Als ich wieder auf meinem Platz sitze, muss ich an das Leben des Brian denken. Die Steinigungsszene: „Kann es sein, das Weibsvolk anwesend ist?? Nein, nein, nein….Und muss lachen. Weibsvolk ist doch an Bord!

Seltsam

so ohne Patienten. Ohne Arbeit. Urlaub.  Langelange drauf gefreut. Keine Frühbesprechung, keine Sofortkonsile, keine A40, keine A3, kein rosarotes Schloss Oberhausen, kein Gasometer, keine Middlesbrough Brücke, kein flacher Niederrhein, keine einsamen dunklen Pferde an der Ausfahrt Wesel/Schermbeck. Keine 130 Km pro Tag, keine 200 km/h auf der Autobahn.

Ausschlafen habe ich anscheinend verlernt. Mein innerer Wecker ist auf 5 Uhr programmiert. Und dann werde ich wach. Auch ohne äußeren Wecker.

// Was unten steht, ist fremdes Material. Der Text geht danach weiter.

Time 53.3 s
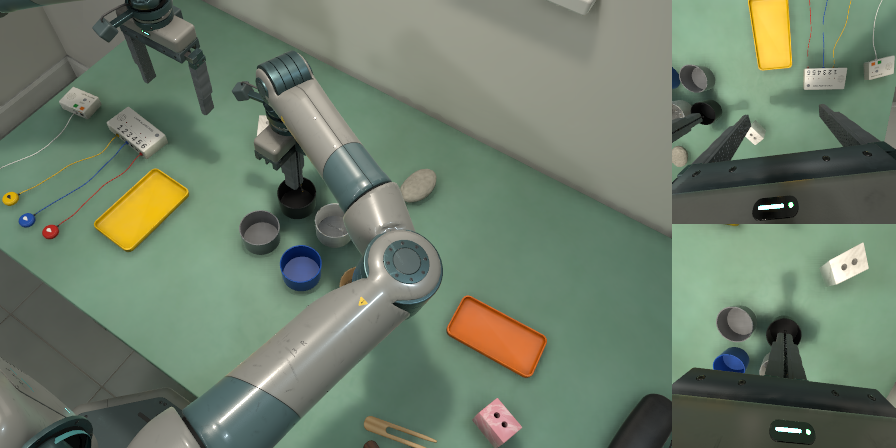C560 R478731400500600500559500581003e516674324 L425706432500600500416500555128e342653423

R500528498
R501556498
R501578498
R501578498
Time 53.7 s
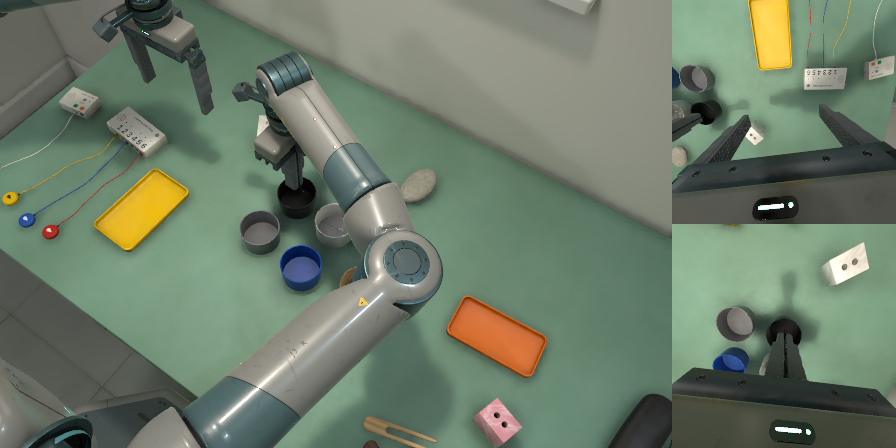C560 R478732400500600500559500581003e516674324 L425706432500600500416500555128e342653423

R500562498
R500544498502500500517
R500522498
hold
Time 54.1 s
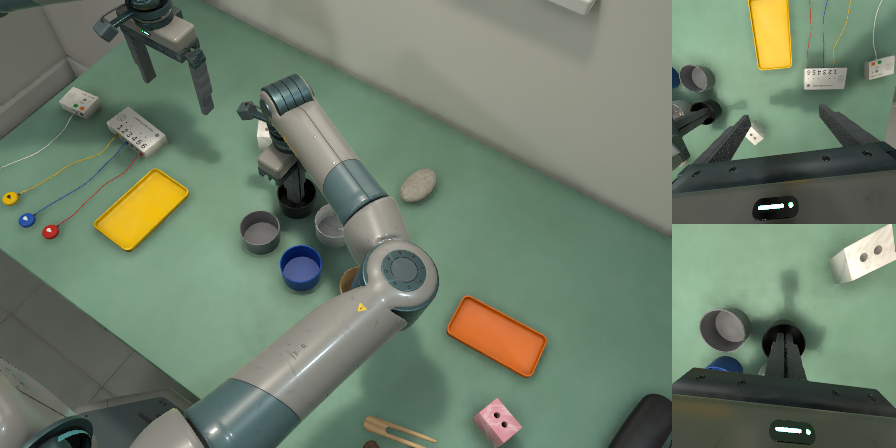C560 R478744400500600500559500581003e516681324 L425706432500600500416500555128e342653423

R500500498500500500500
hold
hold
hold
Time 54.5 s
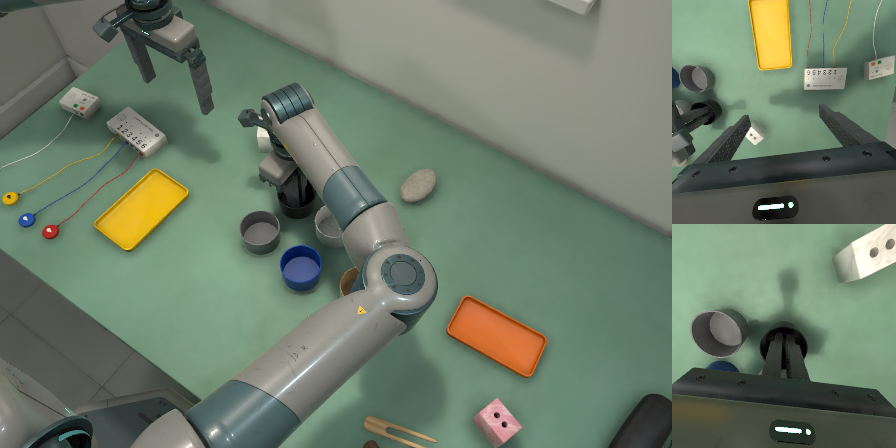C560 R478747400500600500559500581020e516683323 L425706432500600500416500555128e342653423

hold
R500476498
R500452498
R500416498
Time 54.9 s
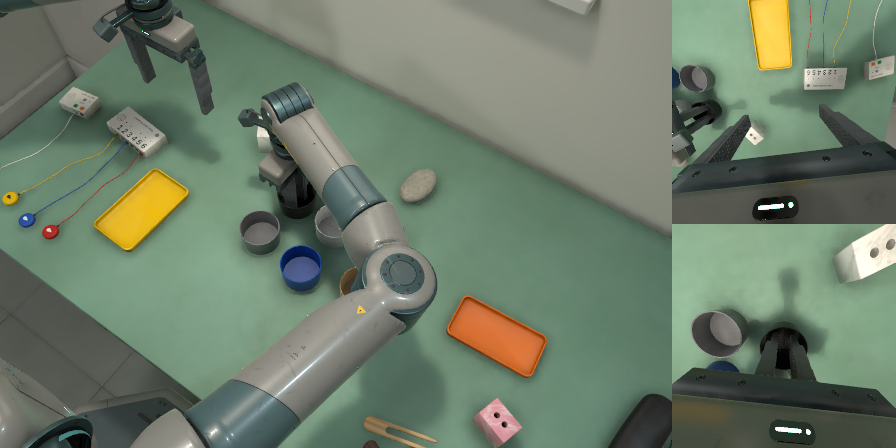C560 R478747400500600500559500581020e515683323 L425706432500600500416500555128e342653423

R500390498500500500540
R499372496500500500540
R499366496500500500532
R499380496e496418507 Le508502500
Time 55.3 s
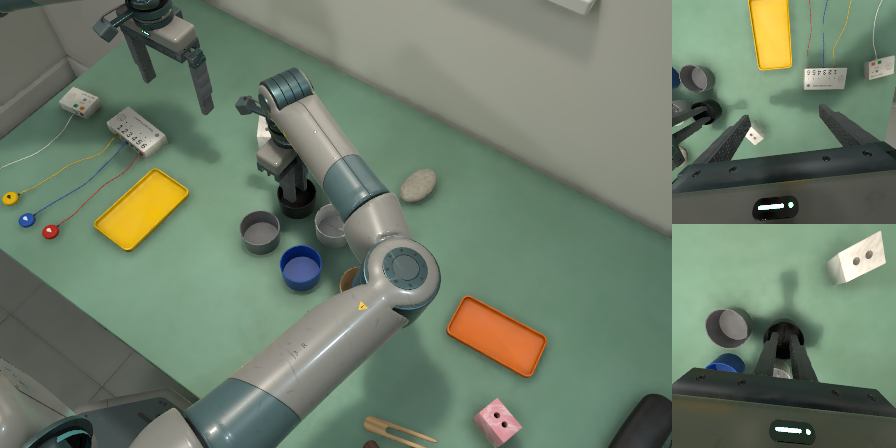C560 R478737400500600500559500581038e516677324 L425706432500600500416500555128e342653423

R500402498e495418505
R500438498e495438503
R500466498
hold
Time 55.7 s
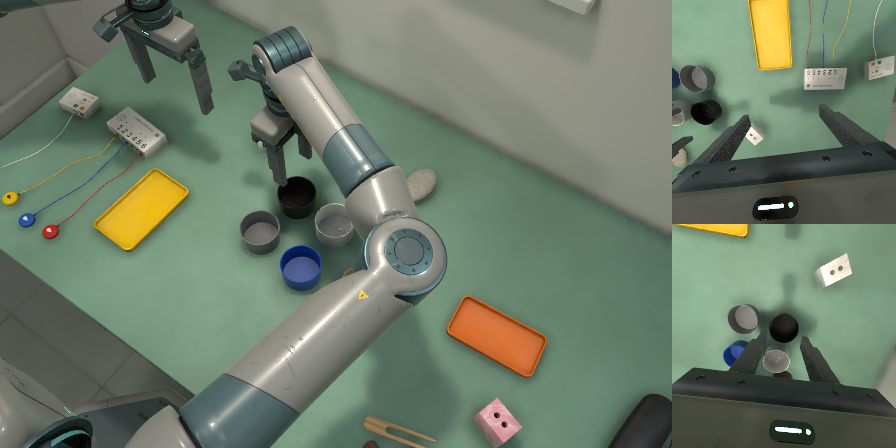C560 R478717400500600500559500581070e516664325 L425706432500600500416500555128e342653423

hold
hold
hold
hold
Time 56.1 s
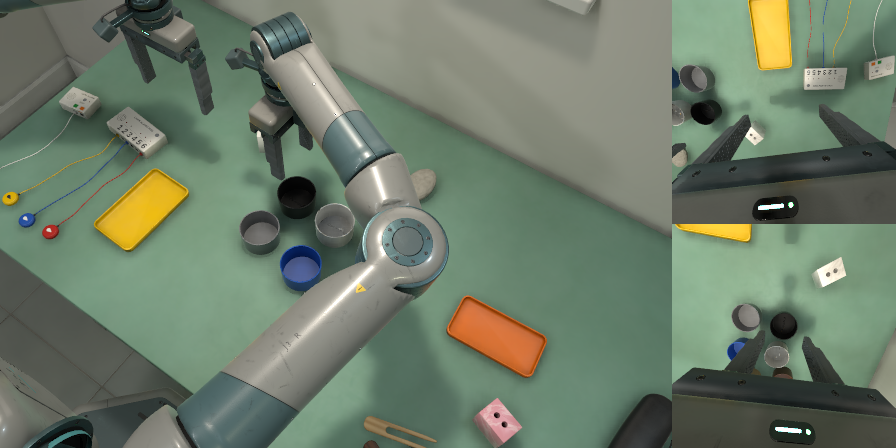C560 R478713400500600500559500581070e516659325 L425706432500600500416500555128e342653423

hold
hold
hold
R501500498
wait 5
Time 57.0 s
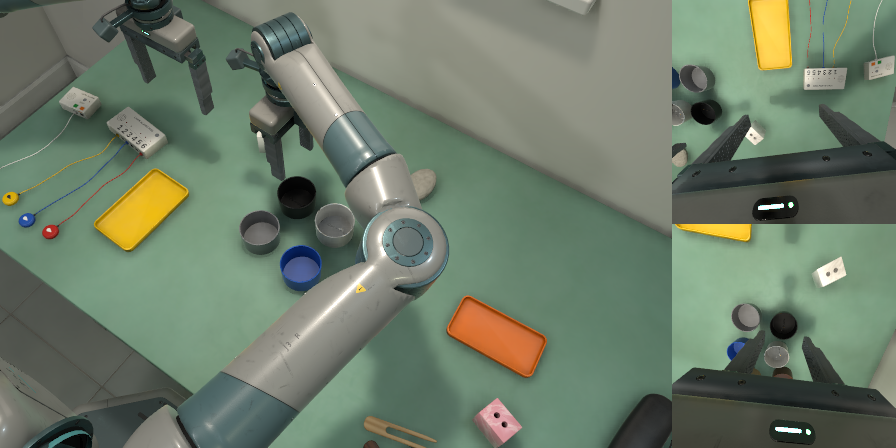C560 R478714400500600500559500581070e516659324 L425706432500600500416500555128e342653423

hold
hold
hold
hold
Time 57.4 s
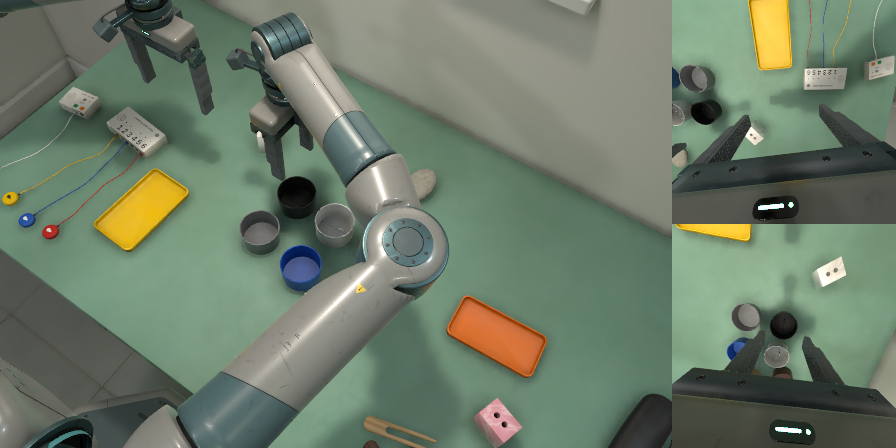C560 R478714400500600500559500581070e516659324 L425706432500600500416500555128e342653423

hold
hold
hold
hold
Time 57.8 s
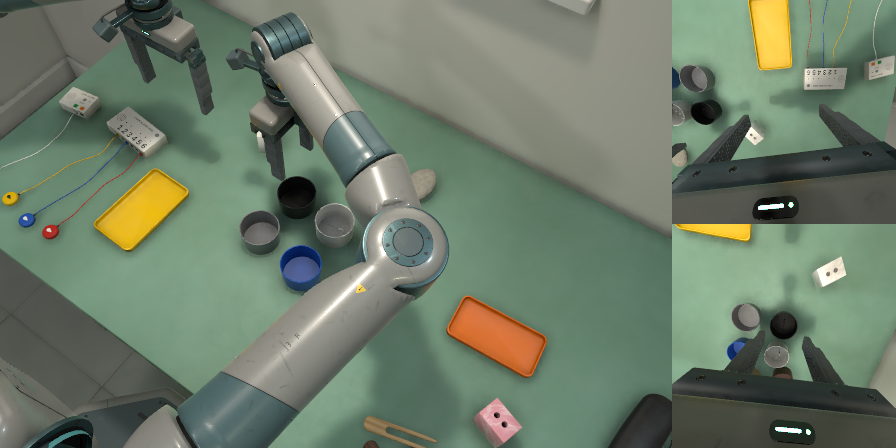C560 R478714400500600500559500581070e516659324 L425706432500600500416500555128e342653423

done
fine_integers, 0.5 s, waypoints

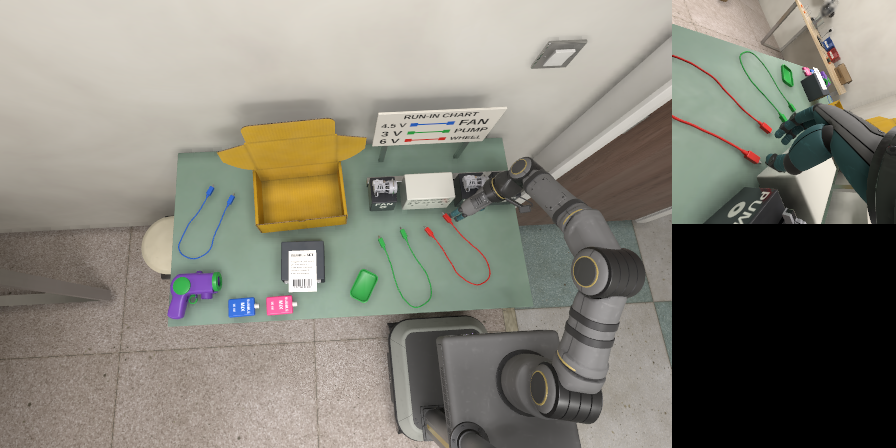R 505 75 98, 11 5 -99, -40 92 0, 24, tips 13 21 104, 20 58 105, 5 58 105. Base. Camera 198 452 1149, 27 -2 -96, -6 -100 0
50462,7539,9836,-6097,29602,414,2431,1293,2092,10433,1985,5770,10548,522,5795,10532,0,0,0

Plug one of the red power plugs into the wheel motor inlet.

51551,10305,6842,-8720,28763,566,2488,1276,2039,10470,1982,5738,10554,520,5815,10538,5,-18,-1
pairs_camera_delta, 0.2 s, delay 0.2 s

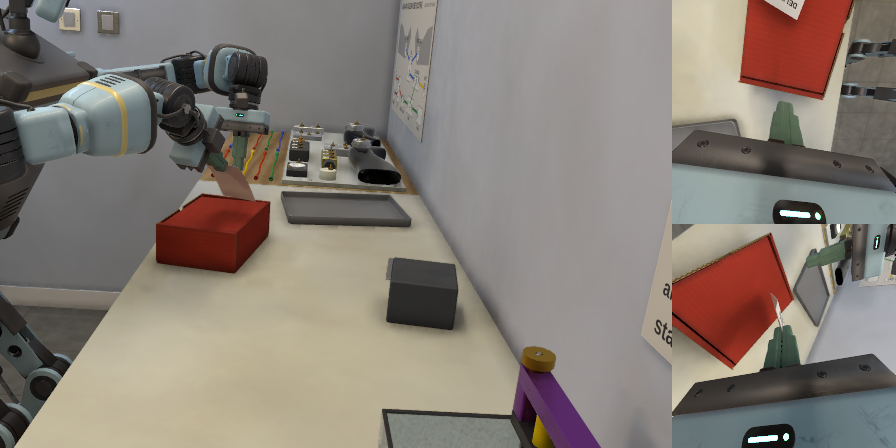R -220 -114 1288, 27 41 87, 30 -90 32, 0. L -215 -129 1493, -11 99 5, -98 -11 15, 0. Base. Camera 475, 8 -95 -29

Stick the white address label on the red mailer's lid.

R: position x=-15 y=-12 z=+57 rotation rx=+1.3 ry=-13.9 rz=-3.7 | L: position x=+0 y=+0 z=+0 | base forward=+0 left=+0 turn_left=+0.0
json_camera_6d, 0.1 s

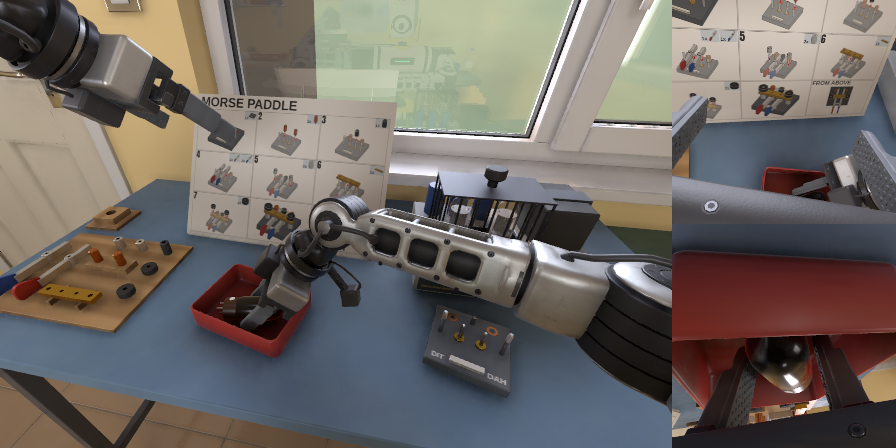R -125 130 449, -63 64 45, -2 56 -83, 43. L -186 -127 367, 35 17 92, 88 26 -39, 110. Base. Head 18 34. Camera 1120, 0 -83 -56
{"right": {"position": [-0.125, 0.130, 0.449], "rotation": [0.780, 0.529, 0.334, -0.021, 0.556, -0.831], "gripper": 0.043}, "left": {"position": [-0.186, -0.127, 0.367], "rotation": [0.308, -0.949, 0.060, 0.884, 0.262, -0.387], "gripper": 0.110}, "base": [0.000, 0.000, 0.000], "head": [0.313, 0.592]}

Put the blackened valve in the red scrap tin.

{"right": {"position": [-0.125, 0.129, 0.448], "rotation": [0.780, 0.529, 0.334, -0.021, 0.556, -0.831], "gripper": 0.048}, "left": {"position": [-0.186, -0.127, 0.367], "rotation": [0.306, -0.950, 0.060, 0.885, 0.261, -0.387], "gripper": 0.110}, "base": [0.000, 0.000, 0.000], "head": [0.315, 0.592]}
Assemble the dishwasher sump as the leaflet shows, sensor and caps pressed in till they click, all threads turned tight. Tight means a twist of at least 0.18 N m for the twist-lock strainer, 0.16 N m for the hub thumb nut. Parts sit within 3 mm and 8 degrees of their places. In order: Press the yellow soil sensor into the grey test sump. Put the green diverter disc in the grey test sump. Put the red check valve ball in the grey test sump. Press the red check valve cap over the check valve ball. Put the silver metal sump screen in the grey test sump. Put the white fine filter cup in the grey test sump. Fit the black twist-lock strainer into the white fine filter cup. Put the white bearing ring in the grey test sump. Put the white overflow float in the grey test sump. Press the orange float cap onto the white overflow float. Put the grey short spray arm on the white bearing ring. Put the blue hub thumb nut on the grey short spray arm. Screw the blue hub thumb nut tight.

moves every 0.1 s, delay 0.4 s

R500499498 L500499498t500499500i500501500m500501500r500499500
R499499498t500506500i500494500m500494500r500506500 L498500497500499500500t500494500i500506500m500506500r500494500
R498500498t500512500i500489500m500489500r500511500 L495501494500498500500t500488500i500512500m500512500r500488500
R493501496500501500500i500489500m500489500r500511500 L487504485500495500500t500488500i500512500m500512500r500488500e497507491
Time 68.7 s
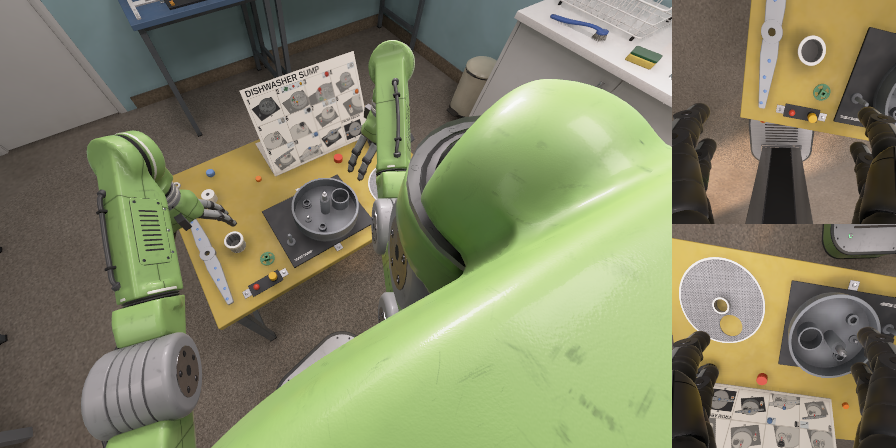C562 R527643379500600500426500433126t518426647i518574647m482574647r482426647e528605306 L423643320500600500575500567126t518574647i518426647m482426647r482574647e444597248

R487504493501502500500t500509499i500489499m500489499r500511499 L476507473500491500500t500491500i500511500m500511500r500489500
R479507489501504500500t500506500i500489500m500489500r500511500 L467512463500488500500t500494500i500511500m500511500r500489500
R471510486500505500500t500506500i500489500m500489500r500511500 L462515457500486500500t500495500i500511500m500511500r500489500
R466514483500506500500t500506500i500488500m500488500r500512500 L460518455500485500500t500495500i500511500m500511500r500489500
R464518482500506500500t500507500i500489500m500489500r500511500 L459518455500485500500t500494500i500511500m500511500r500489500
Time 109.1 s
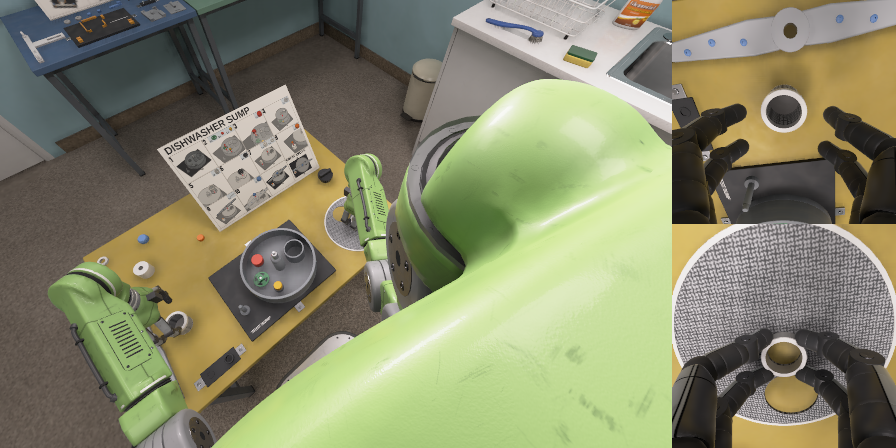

Es ist ruhig. Die Vögel sind wach und schwätzen eifrig.  Die Cappuccino Katze patroulliert schon wachsam. Sie hat ein Glöckchen um, so dass die Vögel gewarnt werden, wenn sie sich anschleicht. Meine Nachbarn fahren zur Arbeit. Ich höre den großen Jeep und den kleinen roten Mini. Ich habe endlich mal Zeit auf meinen Garten zu gucken. Den sehe ich sonst nur im Dunklen. Ich entdecke Riesenlöwenzahn. Mutation? Nein, wahrscheinlich nur meine Faulheit. Löwenzahn scheint mich nie  zu verlassen. Die Pfingstrosen beginnen zu blühen. In Gelb! Habe ich noch nie gesehen.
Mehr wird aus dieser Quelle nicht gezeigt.